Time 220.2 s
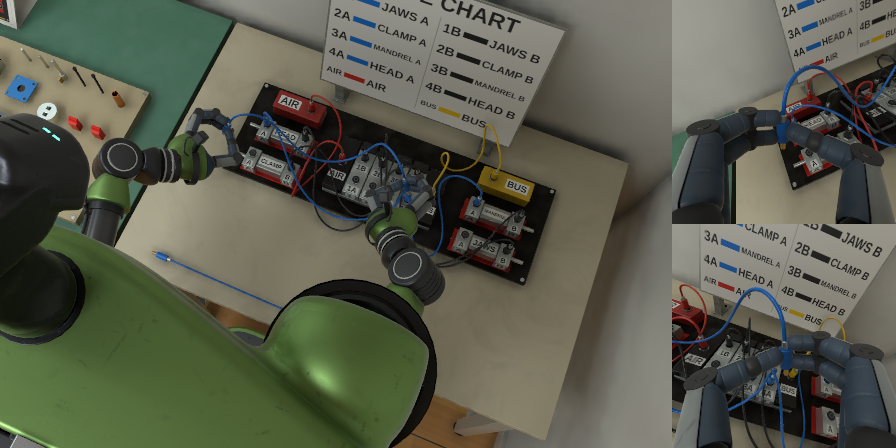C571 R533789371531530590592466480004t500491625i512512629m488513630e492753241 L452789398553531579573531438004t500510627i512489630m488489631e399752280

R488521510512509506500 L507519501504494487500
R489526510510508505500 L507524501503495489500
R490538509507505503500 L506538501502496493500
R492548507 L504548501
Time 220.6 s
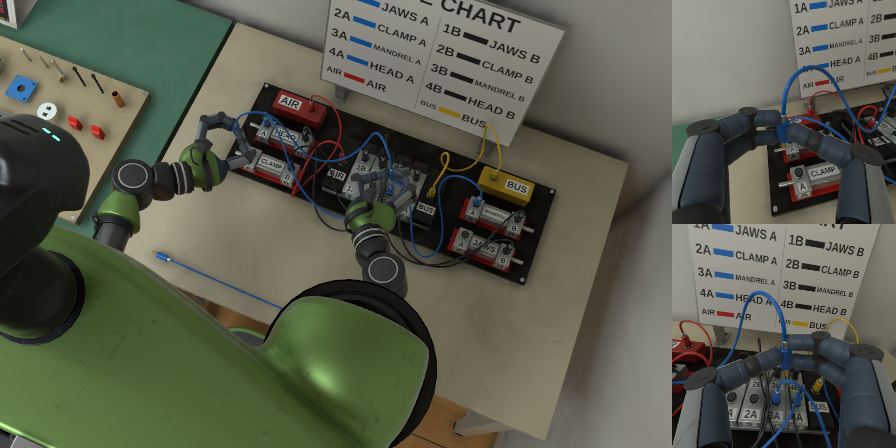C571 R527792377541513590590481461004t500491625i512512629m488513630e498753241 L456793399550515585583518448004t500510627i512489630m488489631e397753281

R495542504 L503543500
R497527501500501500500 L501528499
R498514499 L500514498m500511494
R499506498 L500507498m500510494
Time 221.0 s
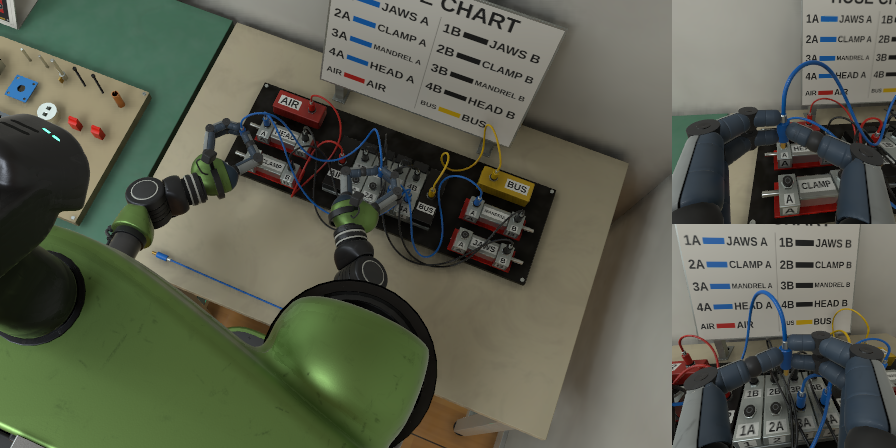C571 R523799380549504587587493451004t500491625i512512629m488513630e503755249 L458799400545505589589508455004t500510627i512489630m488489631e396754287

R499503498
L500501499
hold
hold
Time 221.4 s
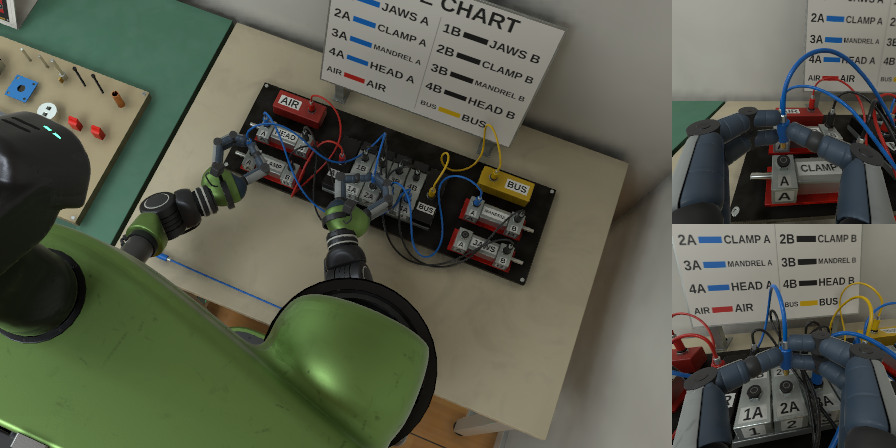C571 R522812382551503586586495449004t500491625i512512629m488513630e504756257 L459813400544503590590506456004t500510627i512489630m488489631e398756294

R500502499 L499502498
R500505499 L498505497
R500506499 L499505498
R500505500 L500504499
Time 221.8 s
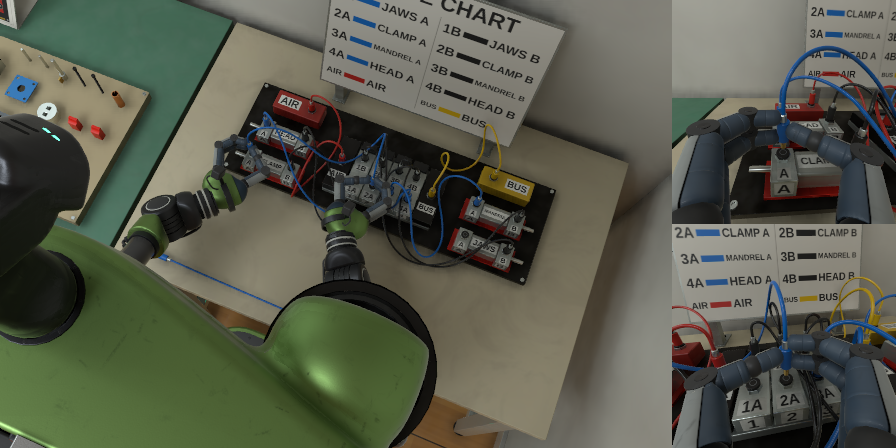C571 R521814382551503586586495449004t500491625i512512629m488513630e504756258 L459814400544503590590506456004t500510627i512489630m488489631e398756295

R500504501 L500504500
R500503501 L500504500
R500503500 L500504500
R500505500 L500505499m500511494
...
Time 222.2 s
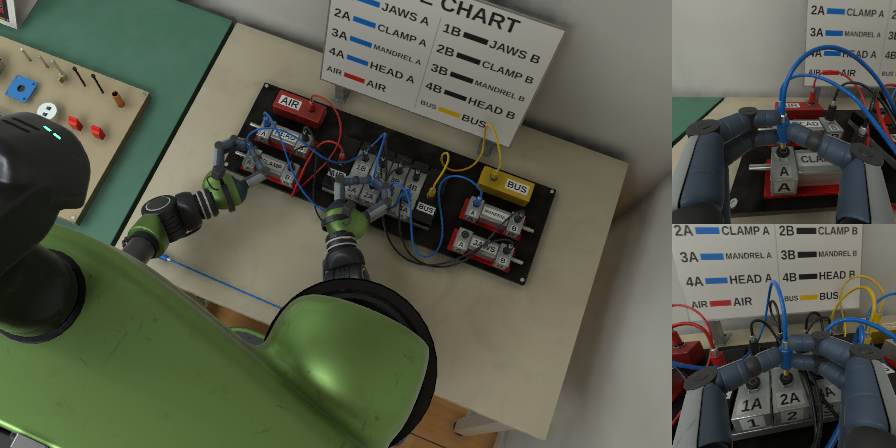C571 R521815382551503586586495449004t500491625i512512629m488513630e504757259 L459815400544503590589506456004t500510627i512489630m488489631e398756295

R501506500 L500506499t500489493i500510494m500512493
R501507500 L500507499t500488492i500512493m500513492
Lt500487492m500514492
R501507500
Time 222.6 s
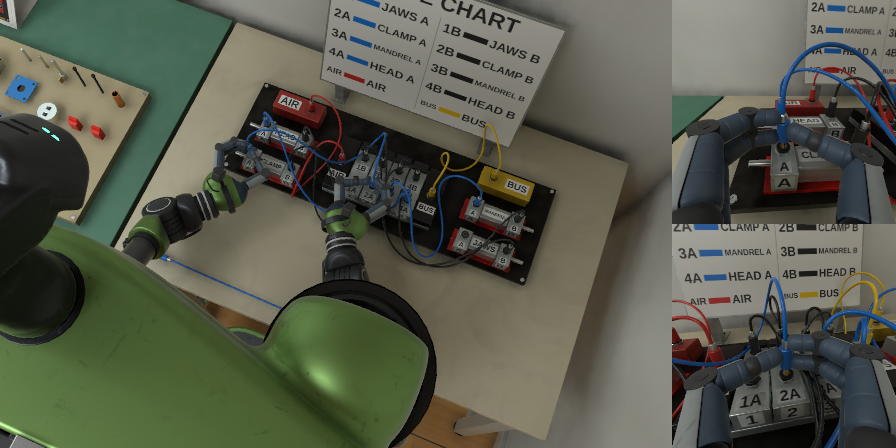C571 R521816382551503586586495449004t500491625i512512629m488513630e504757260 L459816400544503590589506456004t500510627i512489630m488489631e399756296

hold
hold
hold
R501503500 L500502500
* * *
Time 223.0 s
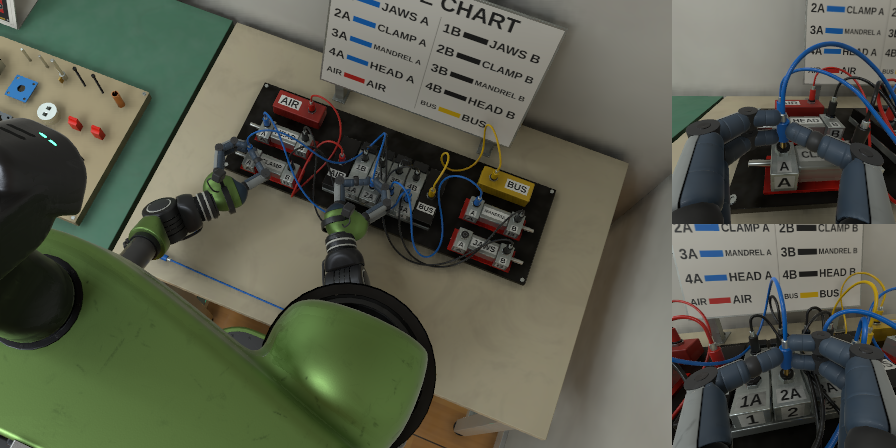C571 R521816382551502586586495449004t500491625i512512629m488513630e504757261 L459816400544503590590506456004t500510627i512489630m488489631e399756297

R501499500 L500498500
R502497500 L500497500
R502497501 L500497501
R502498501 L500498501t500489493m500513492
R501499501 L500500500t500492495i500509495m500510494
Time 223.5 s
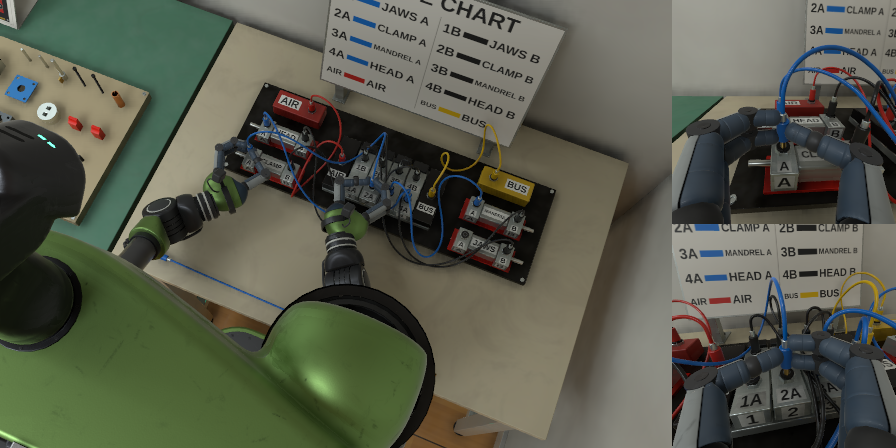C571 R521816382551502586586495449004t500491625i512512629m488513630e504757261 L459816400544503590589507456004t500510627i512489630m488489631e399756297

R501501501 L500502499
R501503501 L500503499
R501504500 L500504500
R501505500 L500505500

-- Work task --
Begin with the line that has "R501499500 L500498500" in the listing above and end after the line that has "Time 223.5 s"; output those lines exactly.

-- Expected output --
R501499500 L500498500
R502497500 L500497500
R502497501 L500497501
R502498501 L500498501t500489493m500513492
R501499501 L500500500t500492495i500509495m500510494
Time 223.5 s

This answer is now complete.